Daniel Avery - Tremor (Midnight Versions)
Following the Bournemouth beatsmith's 2025 Tremor opus, the Midnight Version of said album delivers rearranged upfront mixes. Thus, drum and bass now propels the likes of Greasy Off the Racing Line and Neon Pulse, brain-crunching industrial beats inform A Silent Shadow and Haze and the leather straps start to split on Rapture in Blue and pretty much the rest of this powerful album.For me, it's a lot more fun than Tremor's original incarnation which surprisingly fell short of expections. Not quite glow-sticks and hands-to-the-lazers box fresh but naggingly relentless and worthy of a head-nod or hip-writhe or two at the very least.
☆☆☆☆☆☆☆
Anne Paceo - Atlantis (Expanded)
French drummer Paceo has been something of a queen of explorative jazz-pop for a fair while, yet in the UK has continued to traverse many genres and still remain under the radar. Atlantis may not change this state of affairs, although this extended retread of last year's warmly-received album might draw attention to those in the know and a few of the curious.Paceo's sound isn't just jazz per se, it instead occupies similar ground to the likes of Peter Gabriel , Steven Wilson or Agnes Obel whose progressive global approach to music has served them well.
The opening four bonus tracks here range from soulful pop, atmospheric ballads to blistering prog-rock, including an alternate version of The Diver. Then it's onto the main event, Atlantis itself. It's an absorbing collection of atmospheric Anglo-French songs, with guest vocalists Laura Cahen and Cynthia Abraham adding sweet fragility and hope to L'écume and Inside respectively, and a collection of Paceo originals and collabs that benefit from the tasteful colouring in by trumpeter Zacharie Ksyk and Icelandic synth-wielder Ozy.

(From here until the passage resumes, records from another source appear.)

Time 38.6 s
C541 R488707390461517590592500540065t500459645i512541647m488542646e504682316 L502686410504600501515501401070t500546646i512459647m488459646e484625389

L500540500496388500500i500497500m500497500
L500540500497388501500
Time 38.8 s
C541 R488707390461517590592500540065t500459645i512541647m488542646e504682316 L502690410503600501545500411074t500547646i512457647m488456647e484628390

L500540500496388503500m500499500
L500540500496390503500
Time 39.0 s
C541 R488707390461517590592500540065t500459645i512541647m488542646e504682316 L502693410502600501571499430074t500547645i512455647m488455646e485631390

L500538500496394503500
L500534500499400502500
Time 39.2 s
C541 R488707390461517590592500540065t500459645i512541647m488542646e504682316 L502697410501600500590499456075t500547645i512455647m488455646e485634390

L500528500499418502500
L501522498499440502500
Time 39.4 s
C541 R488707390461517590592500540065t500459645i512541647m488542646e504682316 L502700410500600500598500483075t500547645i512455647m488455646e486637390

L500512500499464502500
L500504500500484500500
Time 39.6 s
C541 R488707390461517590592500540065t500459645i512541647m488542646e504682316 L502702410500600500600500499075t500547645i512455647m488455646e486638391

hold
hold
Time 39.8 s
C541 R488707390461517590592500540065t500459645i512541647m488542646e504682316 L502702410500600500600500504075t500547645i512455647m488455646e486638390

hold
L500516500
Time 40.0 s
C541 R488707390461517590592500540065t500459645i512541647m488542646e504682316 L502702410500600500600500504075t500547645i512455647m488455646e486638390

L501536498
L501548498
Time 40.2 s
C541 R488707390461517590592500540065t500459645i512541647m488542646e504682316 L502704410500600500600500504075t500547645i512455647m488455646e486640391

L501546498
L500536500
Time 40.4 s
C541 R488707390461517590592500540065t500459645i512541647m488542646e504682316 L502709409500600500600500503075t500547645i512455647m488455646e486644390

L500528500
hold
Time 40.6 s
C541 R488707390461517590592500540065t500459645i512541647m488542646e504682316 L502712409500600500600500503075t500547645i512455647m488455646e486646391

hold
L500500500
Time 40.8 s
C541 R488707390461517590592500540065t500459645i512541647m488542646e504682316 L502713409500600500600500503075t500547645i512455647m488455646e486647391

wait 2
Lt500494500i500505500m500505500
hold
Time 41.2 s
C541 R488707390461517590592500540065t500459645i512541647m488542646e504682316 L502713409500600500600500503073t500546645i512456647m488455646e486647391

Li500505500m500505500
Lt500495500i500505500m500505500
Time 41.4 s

Highlights include Mantha with its familiar classically-informed melody, the pretty dewy-eyed ballad Lovesong and the busy and almost tribal, Aube Marine with its melange of tumbling drums and stuttered sampled vocals. I like this a lot.
☆☆☆☆☆☆☆☆
Eve Quartermain - The Heart Wants What It Wants
If Paloma Faith crossed herself with Kate Bush and Ute Lemper and formed a band comprising Barry Adamson, Scott Walker, Mari Wilson, Kurt Weill and John Barry, it might sound a little like this. Theatrical noir musical waiting for a script to reimagine the contemporary backstreet lyrics, anyone? Tap-dance this way, folks - here's Liverpool's Eve Quartermain blessed with her quadrophonic tonsils and gale-force lungs.Recorded under the banner Late Transmissions, THWWIW has been curated and created by pals David Balfe (Teardrop Explodes/Dalek i/Food Records) and David Hughes (OMD/Dalek i) and seemingly borrows influences from forgotten crime capers of the '60s and the '90s trip-hop scene (bands like Mono and Kinobe previously mined a similar seam back then). Tracks like At the Starlight Lounge, What Went Wrong and A Little Drop of Poison strengthen the comparisons, yet despite all this sounds-like-this-sounds-like-that narrative, Quartermain and co sound like they've been making albums like this for decades. They haven't - this is the first of hopefully many. A curiosity worth investigating.
☆☆☆☆☆☆☆
Joe Jackson - Hope and Fury
There's a musical motif used in song three on here (Made God Laugh) that reminds me of XTC's Life Begins at the Hop - not for the first time has Joe Jackson been inexplicably musically linked with the Swindonian former masters of angular punk-pop (and vice versa), but linked they are. Jackson and XTC fans from both sides of the Atlantic puddle seem to find a common bond and listening to this 22nd studio album by the Portsmouth bard, it's not hard to hear why. Head to The Face and tell me that isn't Colin Moulding's One of the Millions' long-awaited cousin. See?
Anyway, I disgress.
Hope and Fury is Jackson's most 'pop' album since the '90s, jam-packed full of the eccentricities and lyrical descriptives we've come to expect. Englishness coats the opening Welcome to Burning-By-Sea with a bittersweet icing that explores the contrasts between his hometown and that of Brighton, which in turn commentates on the whole of Britain - "it's a tramp of a town but it gets in your blood", he opines.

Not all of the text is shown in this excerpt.